How the Rapid Transit System in Lagos Helps Fight Poverty in Africa

Rapid Transit System in LagosNigeria has been the center of an African population boom, with its population doubling to nearly 200 million in the last 30 years. Lagos is in the center of this boom, recently hitting a population of 21 million people. In 2010 at a United Nations Forum, the director of the Lagos Metropolitan Area Transport Authority (LAMATA) proposed the idea of a rapid transit system to be built in Lagos. The goals of the rapid transit system in Lagos were to:

  • Spur economic growth
  • Decrease pollution
  • Decrease congestion and increase connections

Lagos is considered a megacity, meaning a city with a population of over 10 million. The population growth in Lagos is faster than that of London and New York put together, with an estimated increase of 500,000 people a year. This boom has placed a major strain on the city’s public transportation system. Traffic congestion is a massive problem in Lagos, as it can take hours to travel just a few kilometers. This gridlocked traffic also contributes heavily to air pollution.

As Lagos grows, so does the demand for more land for housing, industry and social services. This has caused Lagos to spread outward into rural areas. As the rural areas become more populated, more people will need reliable transit to get to work or into the city for commerce and other services.

In 2010, the director of LAMATA proposed the idea for a rapid transit system in Lagos. This system consists of various buses that can fit approximately 30 people, running day in and day out to ensure residents can get to work, shops and back. The buses are often overcrowded and the roads are in poor condition and unable to handle the sheer volume of public transit. While the introduction of a rapid bus transit system in 2010 made great strides toward increasing economic opportunity and increasing connections, the rapid population growth makes it inadequate in addressing congestion and air pollution.

Since 2014, Lagos has been undergoing a massive project to expand its rapid transit system, providing more options for the unique situation of a rapidly growing megacity. In addition to the multitude of busses, Lagos is constructing a light rail system to be developed by LAMATA. LAMATA has proposed seven light rail lines in the new network: red, blue, green, yellow, purple, brown and orange.

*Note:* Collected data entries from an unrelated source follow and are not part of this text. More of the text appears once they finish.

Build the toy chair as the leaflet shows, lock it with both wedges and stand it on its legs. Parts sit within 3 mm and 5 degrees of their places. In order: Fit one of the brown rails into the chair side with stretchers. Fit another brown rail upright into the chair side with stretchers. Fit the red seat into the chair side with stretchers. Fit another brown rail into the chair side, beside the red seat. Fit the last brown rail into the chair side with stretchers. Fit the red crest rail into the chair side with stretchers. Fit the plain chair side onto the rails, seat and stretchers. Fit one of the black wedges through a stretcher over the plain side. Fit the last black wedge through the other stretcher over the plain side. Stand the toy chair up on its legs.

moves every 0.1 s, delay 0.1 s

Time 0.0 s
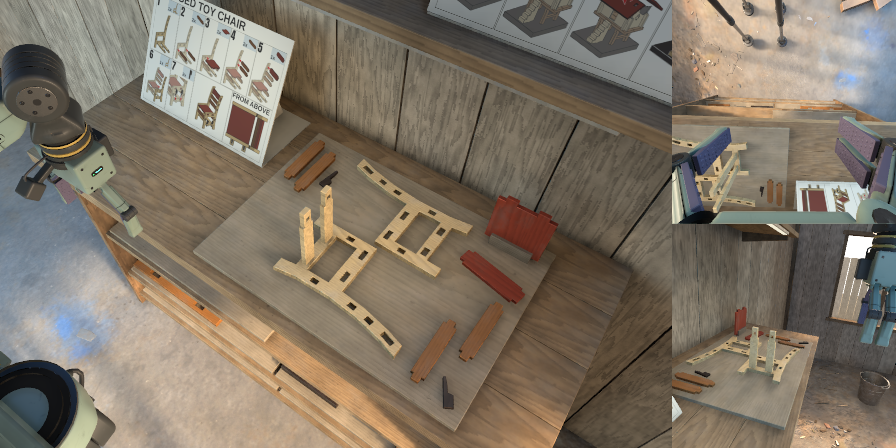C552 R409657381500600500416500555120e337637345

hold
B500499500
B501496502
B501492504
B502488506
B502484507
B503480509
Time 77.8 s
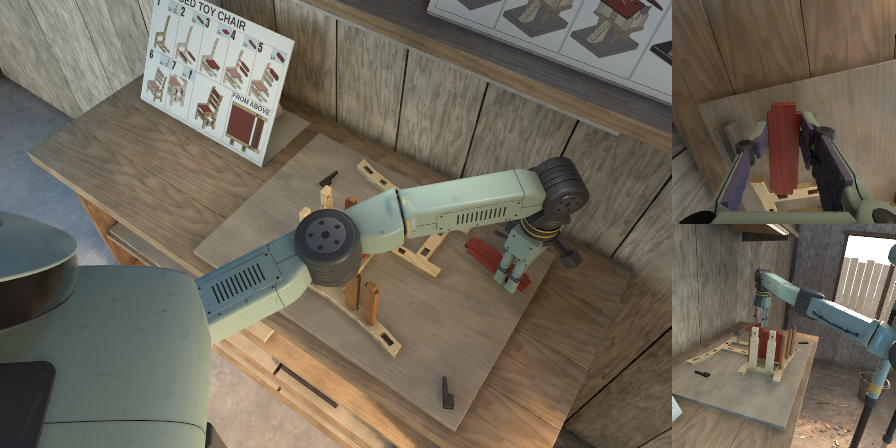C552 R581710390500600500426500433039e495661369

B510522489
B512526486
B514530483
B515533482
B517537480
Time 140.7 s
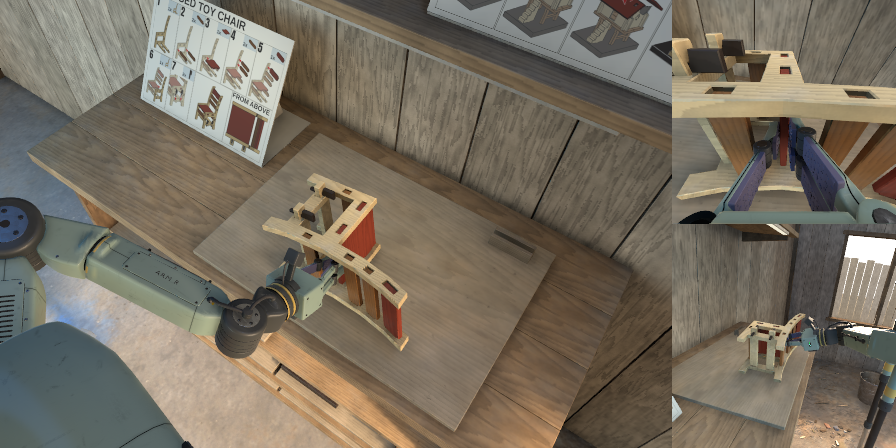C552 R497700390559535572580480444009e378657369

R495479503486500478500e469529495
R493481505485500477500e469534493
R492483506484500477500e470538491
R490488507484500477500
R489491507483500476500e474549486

The trains Lagos will use in its rapid transit system are known as Electric Multiple Units (EMUs) and are free of carbon emissions. This will continue to aid Lagos in its efforts to reduce air pollution. Furthermore, the EMUs are much easier and more cost-effective to maintain than diesel locomotives. A plan to construct 35 pedestrian bridges over roads and high traffic areas will also work to decrease congestion.

Not only does this plan include the production of light rails and pedestrian bridges, but it also addresses other growing infrastructure needs in the megacity. Other infrastructure improvements as part of the project are stations, control and communication systems, workshop training facilities for train drivers and a drainage system.

Originally, the rapid transit system in Lagos was only capable of transporting 220,000 people both ways in a day. With this new project, a single line is projected to carry 400,000 passengers daily, with a total capacity of 700,000 passengers upon the completion of the light rail system. The interconnectedness of the rapid transit light rail system will work to spur economic growth.

Along with the construction of the EMU trains and stations, many jobs will need to be filled to maintain a stellar experience that continues to attract current private transportation users as well as meet the needs of Lagos residents relying on the rapid transit system. Jobs to be created include working for station operations, station maintenance, ticketing, cleaning, information services kiosks and centers for other public transit needs.

Lagos, Nigeria and the continent of Africa will continue to experience rapid population growth as nations continue to develop. The rapid transit system in Lagos has worked to connect rural areas to centers of commerce, decrease road congestion and decrease growing air pollution. With the addition of EMU train light rails to the rapid transit system, these advancements will only continue increasing the appeal of the megacity to the rest of the world.